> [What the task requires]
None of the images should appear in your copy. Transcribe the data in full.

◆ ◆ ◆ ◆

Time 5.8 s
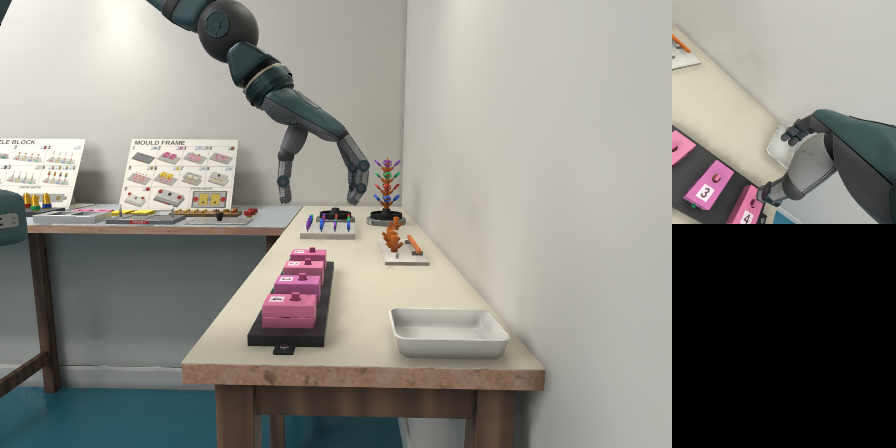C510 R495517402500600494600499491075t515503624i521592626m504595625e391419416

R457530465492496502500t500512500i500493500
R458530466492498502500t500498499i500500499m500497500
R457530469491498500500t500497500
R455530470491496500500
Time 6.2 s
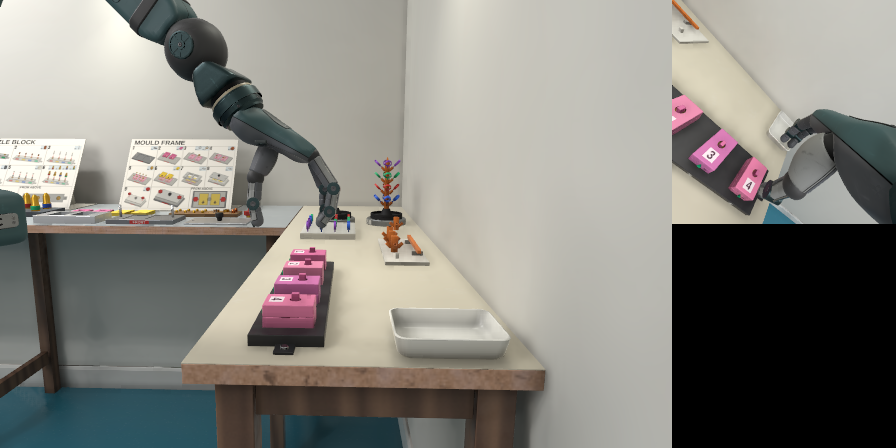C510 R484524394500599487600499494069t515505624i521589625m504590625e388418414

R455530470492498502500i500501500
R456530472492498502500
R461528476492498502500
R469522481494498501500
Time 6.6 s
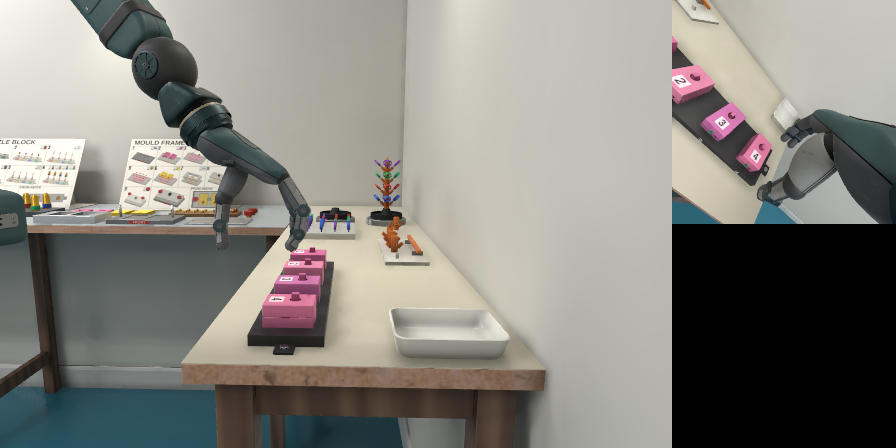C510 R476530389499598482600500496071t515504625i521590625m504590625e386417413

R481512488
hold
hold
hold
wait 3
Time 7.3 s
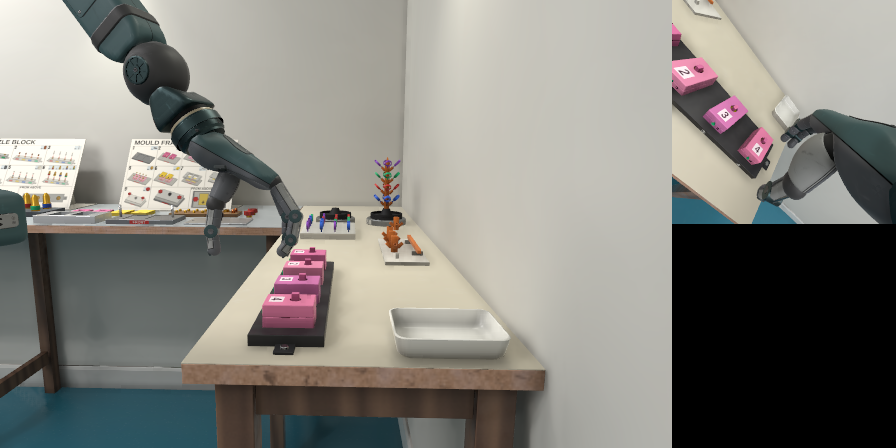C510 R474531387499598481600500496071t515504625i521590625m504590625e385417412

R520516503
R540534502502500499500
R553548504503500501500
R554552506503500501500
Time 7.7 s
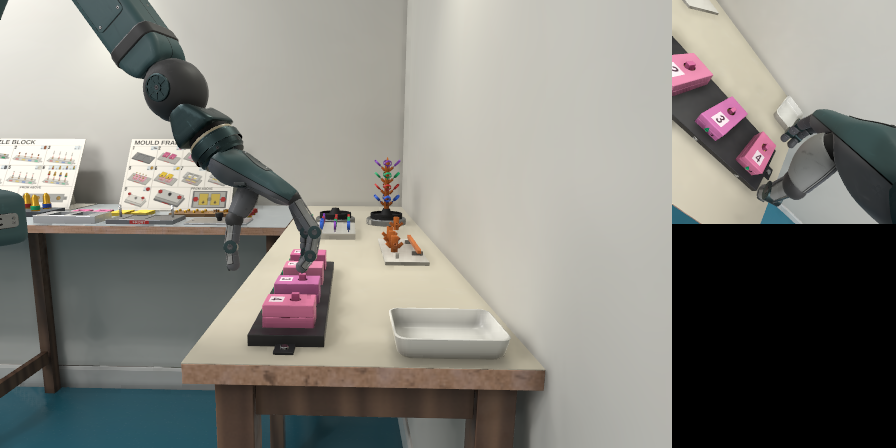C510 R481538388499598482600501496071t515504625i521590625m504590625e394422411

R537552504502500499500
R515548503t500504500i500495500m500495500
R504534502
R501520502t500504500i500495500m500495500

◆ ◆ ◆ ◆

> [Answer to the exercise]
Time 5.8 s
C510 R495517402500600494600499491075t515503624i521592626m504595625e391419416

R457530465492496502500t500512500i500493500
R458530466492498502500t500498499i500500499m500497500
R457530469491498500500t500497500
R455530470491496500500
Time 6.2 s
C510 R484524394500599487600499494069t515505624i521589625m504590625e388418414

R455530470492498502500i500501500
R456530472492498502500
R461528476492498502500
R469522481494498501500
Time 6.6 s
C510 R476530389499598482600500496071t515504625i521590625m504590625e386417413

R481512488
hold
hold
hold
wait 3
Time 7.3 s
C510 R474531387499598481600500496071t515504625i521590625m504590625e385417412

R520516503
R540534502502500499500
R553548504503500501500
R554552506503500501500
Time 7.7 s
C510 R481538388499598482600501496071t515504625i521590625m504590625e394422411

R537552504502500499500
R515548503t500504500i500495500m500495500
R504534502
R501520502t500504500i500495500m500495500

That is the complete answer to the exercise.